Tuesday, October 14, 2008

I Am Not Iron Man

Six months after its release I finally watched Iron Man. I didn't see it in theaters since the trailer made it pretty clear that I wouldn't like it and I wouldn't have even bothered with the DVD except that Rifftrax released a commentary for it. My initial impression from the trailer was dead on; Iron Man is exactly what I don't like in superhero movies.

The thing about superheroes is that they are completely ludicrous but have their own conventions and form which is followed. In short it's the implausible form of modern day deities beating the snot out of each other that forms the basis of superhero comics. Yet somehow superhero movies tend to forget that's what the "stories" exist for.

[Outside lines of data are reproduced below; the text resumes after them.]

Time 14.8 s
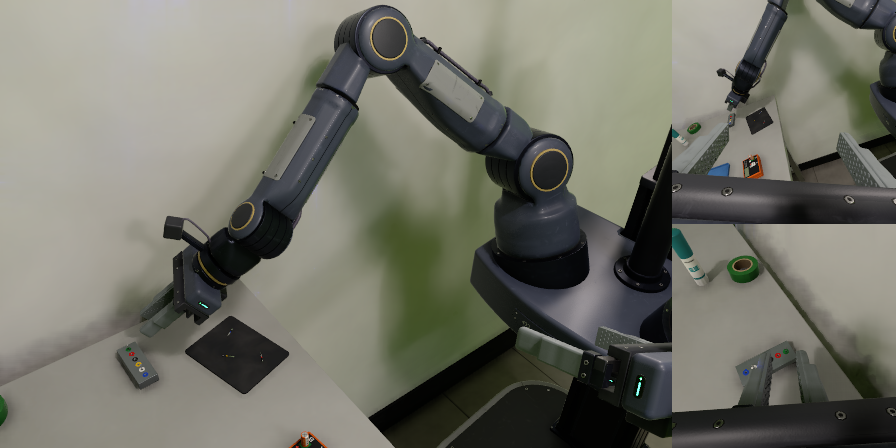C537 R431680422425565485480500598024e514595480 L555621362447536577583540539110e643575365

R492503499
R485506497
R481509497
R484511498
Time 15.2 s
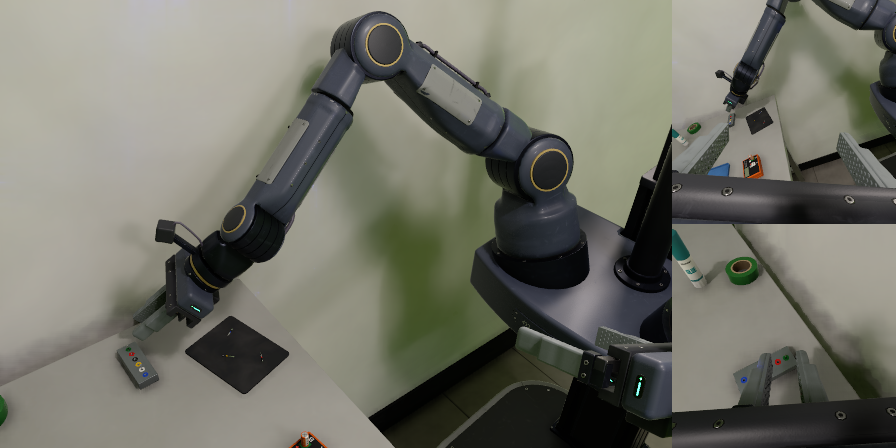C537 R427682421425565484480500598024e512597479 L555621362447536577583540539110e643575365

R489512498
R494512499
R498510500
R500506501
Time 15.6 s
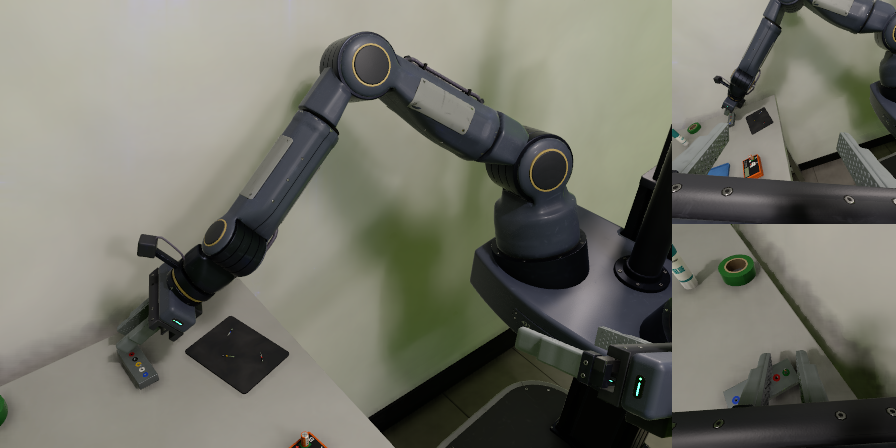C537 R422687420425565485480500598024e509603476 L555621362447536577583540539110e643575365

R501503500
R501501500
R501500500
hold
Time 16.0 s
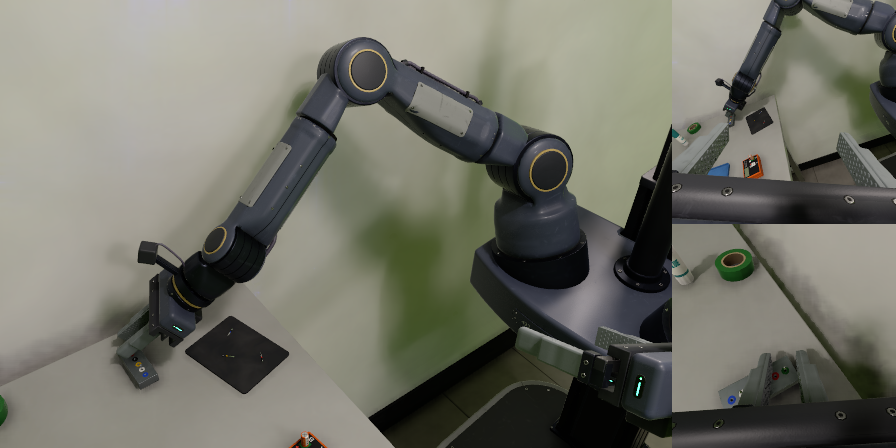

Looking at Iron Man we have exactly three short set pieces where there is superhero action and only the first of them is particularly satisfying. First we have the emergence of the superhero in a prototype form smacking around the terrorists who were holding him hostage. Despite the fact that this takes almost no effort there is a certain amount of catharsis to the sequence which lets it pay off.

Not so for the second time where the completed Iron Man goes back and with even less effort kills more of the same group of terrorists. This is clearly intended to stand in as the hero goes out and does good deeds to establish himself sequence but because it's a fight with no risk involved it doesn't really matter. I've already gotten my "Hell yeah! Take that terrorists!" moment out of the way in the first set piece and the second one feels pointless.

Finally at the very end of the movie it's time for a supervillain confrontation. Except Iron Man has already been disabled and the "fight" isn't much of one. The villain is never established as a real threat since he had to cheat even before he debuted. Iron Man is never established as a hero because we never saw him do anything heroic. So the final set peice lacks any weight at all.

Compare this to The Dark Knight where Batman and the Joker have repeated confrontations. Similarly in Spider-Man 2 there's a lot that happens specifically to establish what Spider-Man does (besides "whatever a spider can"). Iron Man is closer to Daredevil where we only see the superhero action a handful of times and none of them feel significant.

The reason this happens is obvious: action set peices are expensive. With a bit of effort and skill, however, this can be worked with. When the narrative form of a superhero movie can't even live up to your standard level of superhero comics then there is a real problem.